It's great that you’re taking charge of your financial future by investing, and you stand to benefit greatly from compounding interest over time. Paying down debt versus saving for the future is one of the classic financial tradeoffs for young people to consider. Ultimately, putting money towards your loans is a positive thing, so you can’t go wrong contributing more, but you can optimize how you choose to divvy up your funds so that you can save for retirement and manage other more immediate expenses simultaneously. The biggest factor in this decision is typically the interest rate on the loan - student loans are not viewed as “bad debt” (example of “bad debt” is debt that carries a balance on your credit card), so having loans that you pay off over time can be a smart way to balance your overall financial picture. If, for example, you are borrowing at 4% on a student loan and investing in an IRA with a long term growth expectation of 8%, the spread works in your favor. If instead you are borrowing at 4% and holding excess cash in a checking account yielding 0%, the spread does not work in your favor and the cash would be better used to pay off the debt.

This may seem obvious, but it can get complicated if you have multiple loans and/or multiple servicers. Take stock of how much each loan is for and the interest rate on each so you can begin prioritizing the loans with higher interest (usually those exceeding 5%) and pay them off faster to avoid accruing more interest than you need to.
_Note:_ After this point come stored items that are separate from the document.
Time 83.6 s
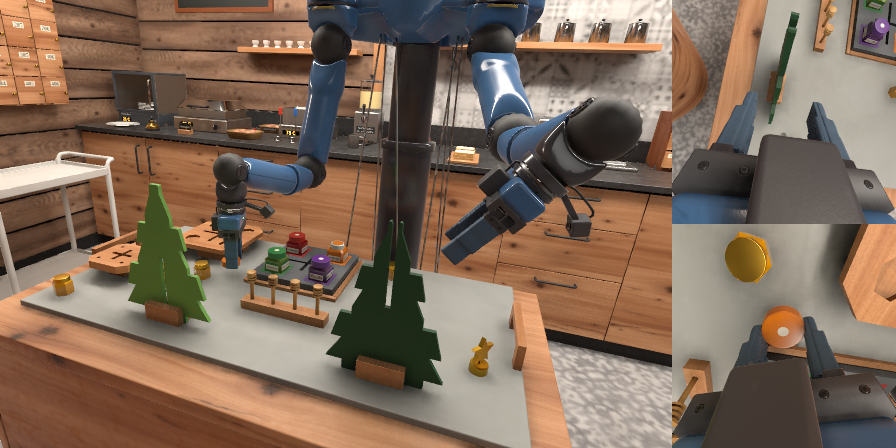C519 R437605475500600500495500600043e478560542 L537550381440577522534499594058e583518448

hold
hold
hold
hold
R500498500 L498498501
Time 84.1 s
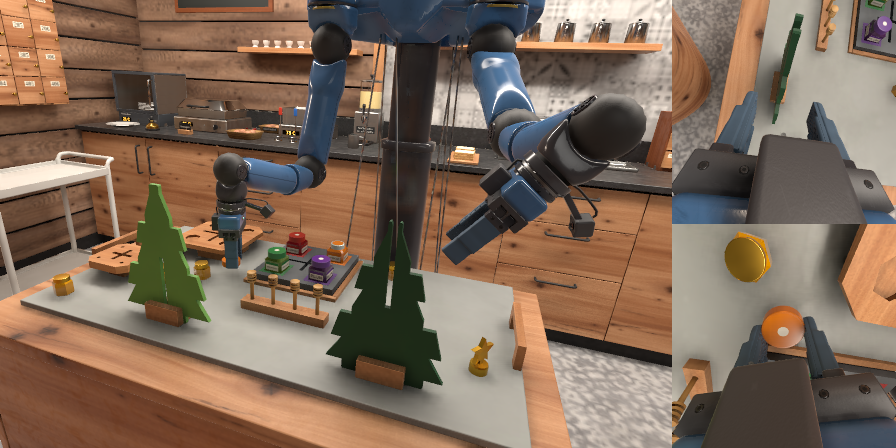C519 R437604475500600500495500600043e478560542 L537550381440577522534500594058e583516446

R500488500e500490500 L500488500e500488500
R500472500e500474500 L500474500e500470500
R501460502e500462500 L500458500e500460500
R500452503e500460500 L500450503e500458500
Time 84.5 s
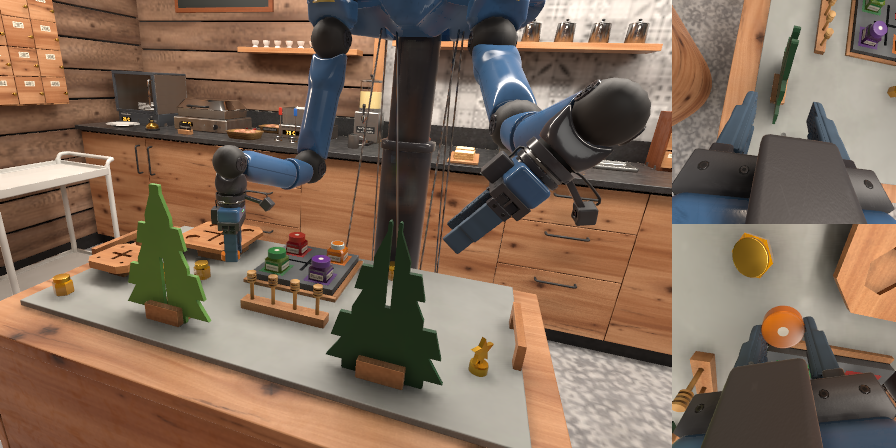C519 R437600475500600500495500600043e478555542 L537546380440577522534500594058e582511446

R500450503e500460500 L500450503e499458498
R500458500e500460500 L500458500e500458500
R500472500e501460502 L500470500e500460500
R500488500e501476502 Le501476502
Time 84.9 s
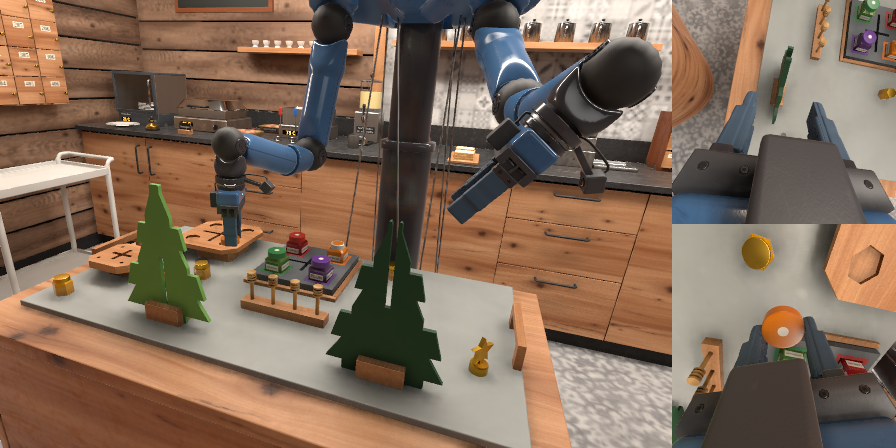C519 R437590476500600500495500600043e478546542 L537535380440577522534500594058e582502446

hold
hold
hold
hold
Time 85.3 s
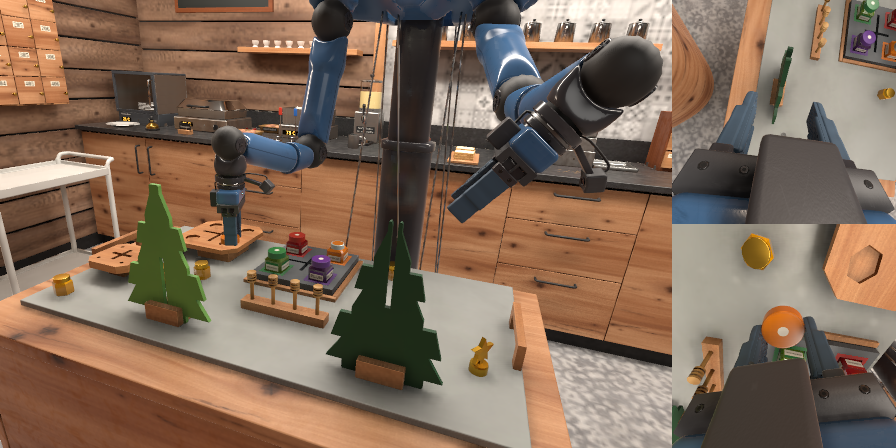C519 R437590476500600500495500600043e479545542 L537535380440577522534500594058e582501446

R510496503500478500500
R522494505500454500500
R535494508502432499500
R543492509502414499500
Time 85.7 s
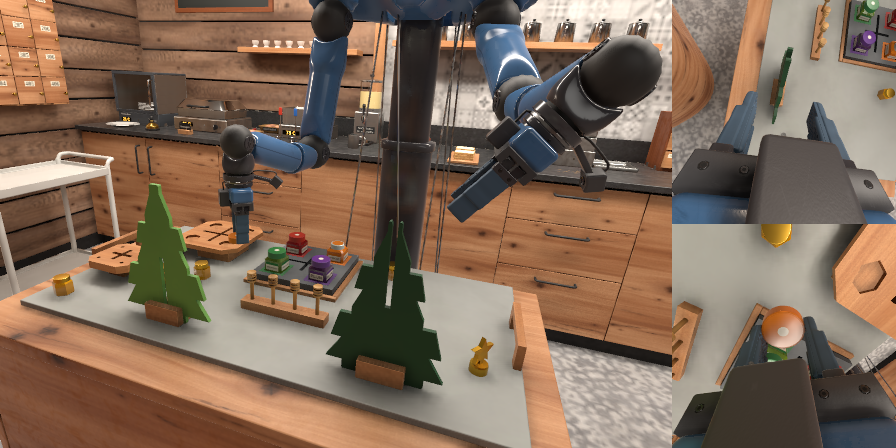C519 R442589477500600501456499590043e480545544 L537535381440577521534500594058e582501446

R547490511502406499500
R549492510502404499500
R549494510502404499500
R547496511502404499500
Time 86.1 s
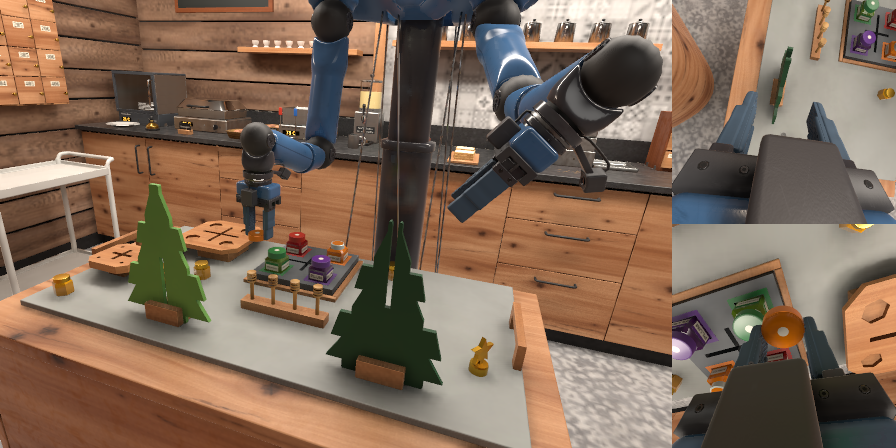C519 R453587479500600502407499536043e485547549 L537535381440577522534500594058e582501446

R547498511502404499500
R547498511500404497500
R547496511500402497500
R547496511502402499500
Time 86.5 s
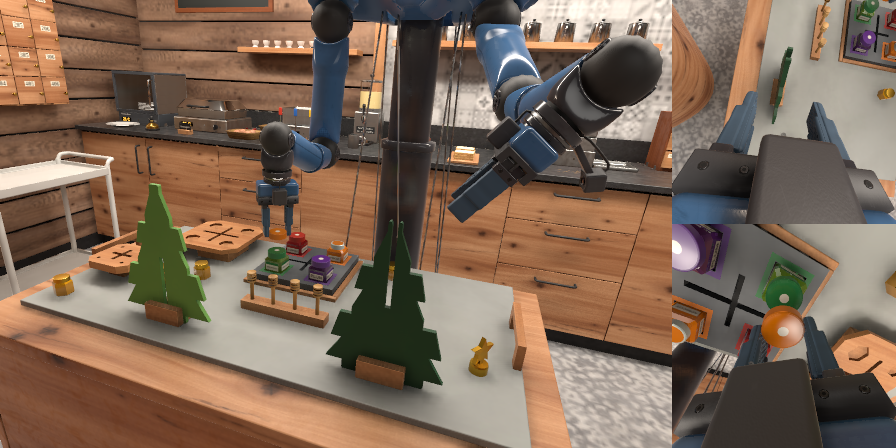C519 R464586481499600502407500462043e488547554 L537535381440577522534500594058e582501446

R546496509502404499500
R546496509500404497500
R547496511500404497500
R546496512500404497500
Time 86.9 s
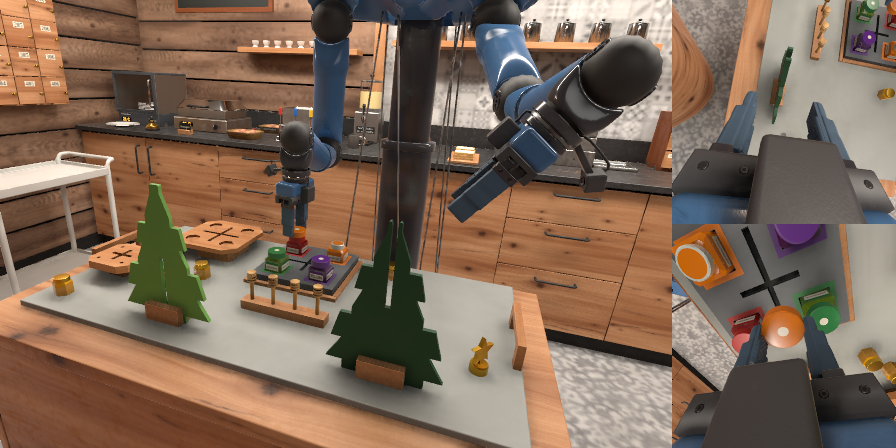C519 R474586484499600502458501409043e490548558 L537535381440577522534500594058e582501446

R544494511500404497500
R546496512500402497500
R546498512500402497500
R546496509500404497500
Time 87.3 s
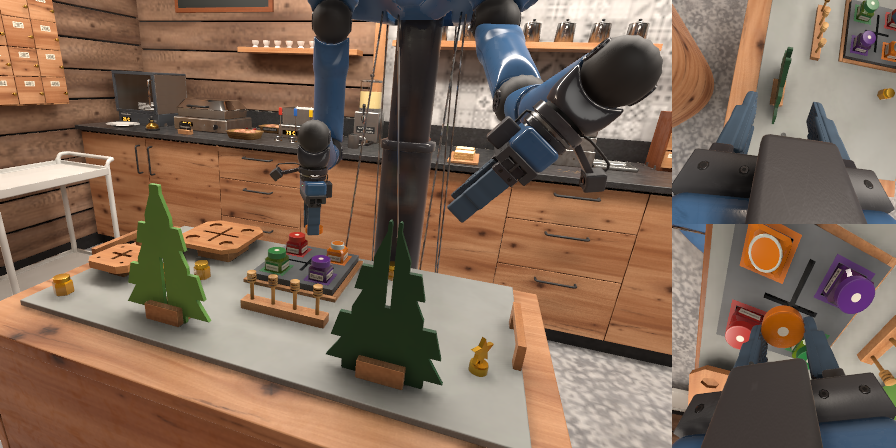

As your financial priorities shift in college and beyond, make sure you’re increasing your emergency fund to match your growing expenses, like increased costs for rent and groceries, and are adapting your investing strategy to meet your short- and long-term financial goals. Once you graduate and get a job, make sure you explore any employer-sponsored retirement plans available, as those often come with tax advantages and matches that are like getting free money from your company.